In middle age, moderation is also worth remembering in endurance sports. Weekly high-energy endurance sports — and we are now talking about amounts that a regular fitness enthusiast cannot not reach — increase the daily blood flow so much that it increases the risk of atrial fibrillation considerably.

Investments in the development of professional research

In the prevention of sudden cardiac deaths, Hernesniemi emphasises the importance of the regular electrocardiogram (ECG), which can be a very effective tool for finding risks if a lot of data can be gathered. And especially if more than human observations can be used to aid the screening. As an important leap forward, he mentions Lauri Holmström’s research at the University of Oulu, which utilised machine learning in connection with analysing patients’ ECGs.

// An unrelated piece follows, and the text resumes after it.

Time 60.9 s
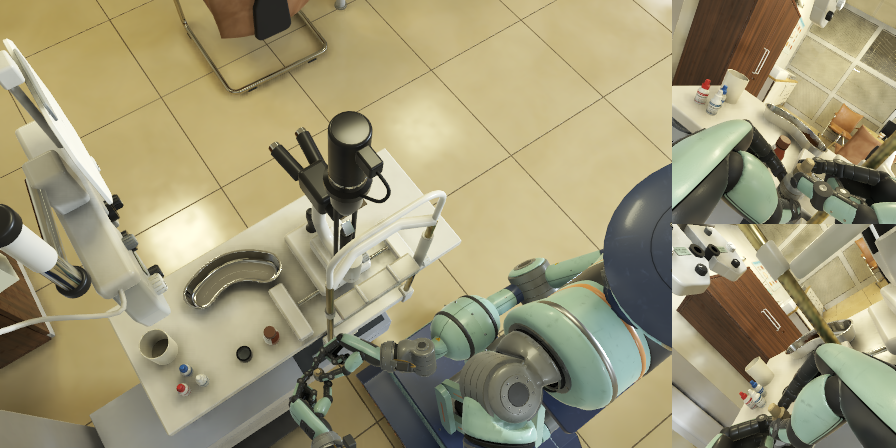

“Over time, the ECG may change in ways that are not detected at the time of measurement. Holmström’s research demonstrated that if you compare the latest ECGs of patients who have died of a heart attack with the ECGs of a control group, there are many differences. That is also very a promising result for our research,” Hernesniemi points out.

Hernesniemi is currently doing research with Esa Räsänen, Antti Vehkaoja and Mark van Gils utilising a large cohort data of the ECGs of coronary artery disease patients. It enables conducting a corresponding screening study — and because of the high quality of the data, the results may be even better. They should become available in autumn 2024.

Despite promising projects and successes Hernesniemi says that Finland lags behind in cardiological research. One of the obstacles is the recent legislation on the secondary use of social and health data and its strict interpretation.

“Legislation has been enacted to protect people’s trust and rights and freedoms when their personal data is processed for secondary purposes, such as research. In practice, the act and its extremely strict interpretations add an absurd amount of bureaucracy, create costs and, at worst, hinder research. It paralyses rapid development,” Hernesniemi says.

Further tensions are caused by, for example, the fact that drug development is so expensive that only large multinational companies can do it.

“Vaccine development is a rare example of drug development that can still be driven by academics. In cardiovascular diseases, often the most we can see is whether the old tricks also work in new indications,” Hernesniemi point out.

In fact, he would like university funding models to be overhauled to support professional research activities better instead of emphasising publication and dissertation numbers.

Jussi Hernesniemi

  • Completed both the Licentiate of Medicine and Doctor of Medical Science degrees at Tampere University in 2010.
  • Tampere University awarded him the title of Docent in 2015.
  • Completed his medical specialist degree in cardiology in 2017.
  • Received the Soisalo Prize from the Finnish Foundation for Cardiovascular Research in 2020.
  • Tampere University appointed him Professor of Cardiology in 2022.